A PEC 241 foi aprovada em duas votações da Câmara e segue para o Senado, portando consigo uma proposta que na realidade concreta da vida representará o massacre dos direitos sociais, promovendo a morte concreta ou simbólica de uma parcela expressiva da população. Ainda assim, a mídia festeja: estamos enfrentando a crise. O discurso é idêntico àquele da primeira metade da década de 1960. Mas lá, como agora, o objetivo não era enfrentar a crise, porque no fundo todos sabemos que ela, além de cíclica, é visceral. Nasce com o capital e nele se fortalece. O objetivo é excluir mais pessoas, para que a renda possa continuar sendo concentrada nas mãos de poucos. É expulsar aqueles que tiveram a audácia de acreditar que pertenciam a essa sociedade, que se funda na lógica do acúmulo e da alienação e que não é para todos.

O objetivo é vencer a guerra iniciada na década de 1990 e acabar de vez com a Justiça do Trabalho. Essa justiça que serve ao sistema, que atua para que tudo permaneça como está, mas que ainda assim impõe limites à barbárie. Em tempos sombrios, nem isso é permitido. Assim como não se tem permitido sequer a liberdade de expressão. O uso de bombas e balas de borracha contra manifestantes, cuja voz é calada pela grande mídia, é mais um dado importante. O Estado repressor, que diz não ter condições de nos proteger da violência que nós mesmos ajudamos a construir com a exclusão social, se faz presente quando se trata de ameaçar, prender, amordaçar.

O clima é de desespero. Todos os dias, uma nova notícia. Todos os dias, um ataque, que se reproduz em discursos acadêmicos, como se o que estivesse em jogo fosse o Direito de homens e mulheres para os quais nos sentimos autorizados a negar saúde, educação, trabalho digno, sem qualquer crise ética. Eles são os Outros, com os quais não nos identificamos: trabalhadores acusados de serem privilegiados, porque vão à Justiça do Trabalho para obter vantagens indevidas. Nada mais distante da realidade. A Justiça do Trabalho há muito tempo deixou de cumprir sua missão de proteger os direitos dos trabalhadores. Chancela práticas como a da quitação geral do contrato, permite acordo que envolva renúncia, penaliza o trabalhador, mesmo que não haja autorização legal para isso.

Ainda assim, segue incomodando, porque é um elemento simbólico da luta dos trabalhadores pela limitação da exploração possível, dentro da lógica do capital. É o último reduto do trabalhador despedido sem nada receber, assediado, doente, explorado em suas horas de vida, sem qualquer contraprestação. A Justiça do Trabalho é o local em que alguns direitos ainda se realizam, num contexto em que a ausência de proteção efetiva contra a despedida torna o exercício dos direitos trabalhistas no ambiente de trabalho uma mentira. Que a ataquem os civilistas, os comercialistas, os empresários, pode-se até compreender. 

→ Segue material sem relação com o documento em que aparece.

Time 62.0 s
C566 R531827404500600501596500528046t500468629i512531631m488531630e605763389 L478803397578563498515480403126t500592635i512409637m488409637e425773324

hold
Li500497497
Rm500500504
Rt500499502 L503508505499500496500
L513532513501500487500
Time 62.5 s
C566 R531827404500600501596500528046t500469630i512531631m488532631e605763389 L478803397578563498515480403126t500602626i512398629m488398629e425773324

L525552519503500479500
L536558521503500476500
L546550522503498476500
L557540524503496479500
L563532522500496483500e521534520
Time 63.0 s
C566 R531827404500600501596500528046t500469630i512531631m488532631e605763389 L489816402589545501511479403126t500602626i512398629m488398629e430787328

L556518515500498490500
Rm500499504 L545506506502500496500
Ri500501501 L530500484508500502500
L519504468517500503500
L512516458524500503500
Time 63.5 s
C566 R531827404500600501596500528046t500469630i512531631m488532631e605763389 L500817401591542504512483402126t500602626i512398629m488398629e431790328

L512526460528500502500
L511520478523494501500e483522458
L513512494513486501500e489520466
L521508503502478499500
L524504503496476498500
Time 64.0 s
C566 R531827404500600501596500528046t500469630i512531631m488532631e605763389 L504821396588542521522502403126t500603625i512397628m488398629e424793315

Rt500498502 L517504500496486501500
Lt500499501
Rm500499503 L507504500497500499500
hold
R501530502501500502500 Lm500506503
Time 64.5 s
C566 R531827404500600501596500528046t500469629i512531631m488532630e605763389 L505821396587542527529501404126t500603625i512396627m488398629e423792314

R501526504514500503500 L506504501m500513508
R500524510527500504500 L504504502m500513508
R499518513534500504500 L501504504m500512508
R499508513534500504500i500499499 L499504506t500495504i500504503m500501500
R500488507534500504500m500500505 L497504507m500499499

É mais difícil assimilar o golpe, quando o ataque vem do próprio TST, em discursos e decisões, ou mesmo em eventos organizados para propagar a necessidade de destruí-la por dentro, sob o pretexto de uma falsa modernização, na qual a palavra de ordem é a livre negociação entre as partes e a fragilização das entidades sindicais.

É cruel comemorar 75 anos de Justiça do Trabalho. 

Valdete Souto Severo é Juíza do Trabalho na 4ª Região, Especialista em Direito e Processo do Trabalho pela Universidad de la Republica do Uruguai; Mestre em Direitos Fundamentais pela PUC/RS; Doutora em Direito do Trabalho pela USP/SP; Professora, Coordenadora da Especialização e Diretora da FEMARGS – Fundação Escola da Magistratura do Trabalho do RS.